Until archive data is available, Astrape can also store the current 0-hour Open-Meteo forecast as provisional truth with `source = open_meteo_zero_hour`. This gives the UI and future joins a near-real-time truth line. Archive truth remains separate with `source = open_meteo_archive`, so later modules can choose whether to prefer archive actuals over provisional 0-hour values.
Core fields:
- `resolved_at`
- `source`
- `temperature_c`
- `shortwave_radiation_w_m2`
The future predictor can join forecast points to truth by `target_at = resolved_at`.
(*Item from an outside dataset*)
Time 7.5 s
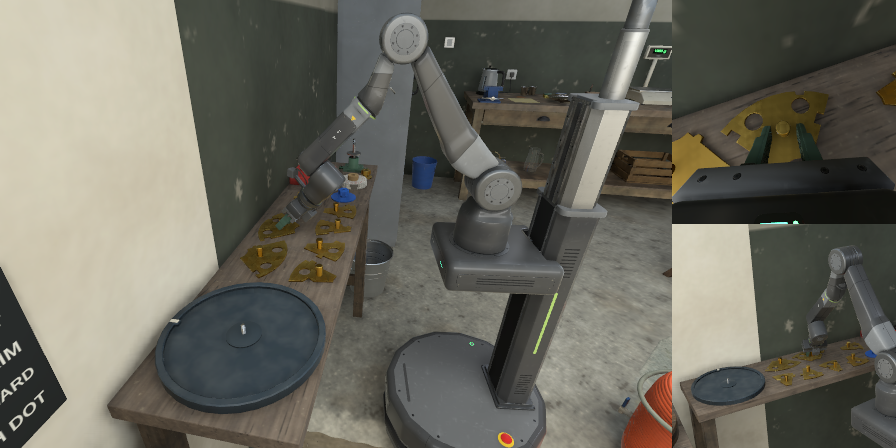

Open-Meteo archive data can lag behind current time depending on model availability, so the database daemon backfills a configurable historical window instead of assuming the last completed hour is immediately available.
## Visual Explorer
We should build a small web output for inspecting forecast history.
Useful first view:
- select a weather variable, such as temperature or shortwave radiation
- select forecast horizons, such as 2h and 4h
- overlay those horizon-specific external forecasts against resolved truth
- plot by `target_at`
Example:
```text
target_at on x-axis
temperature_c on y-axis
line 1: Open-Meteo forecast made 2 hours before target_at
line 2: Open-Meteo forecast made 4 hours before target_at
line 3: resolved truth
```
This visual layer should read from the cleaned weather database. It should not be part of the Open-Meteo client or parser.
## First Implementation Slice
1. Fetch one Open-Meteo-style hourly forecast run.
2. Parse it into forecast points.
3. Normalize the run through `WeatherBuilder`.
4. Store forecast points through `WeatherStore`.
5. Add resolved truth rows when we have a source for observed weather.
6. Build the visual explorer after forecast/truth storage exists.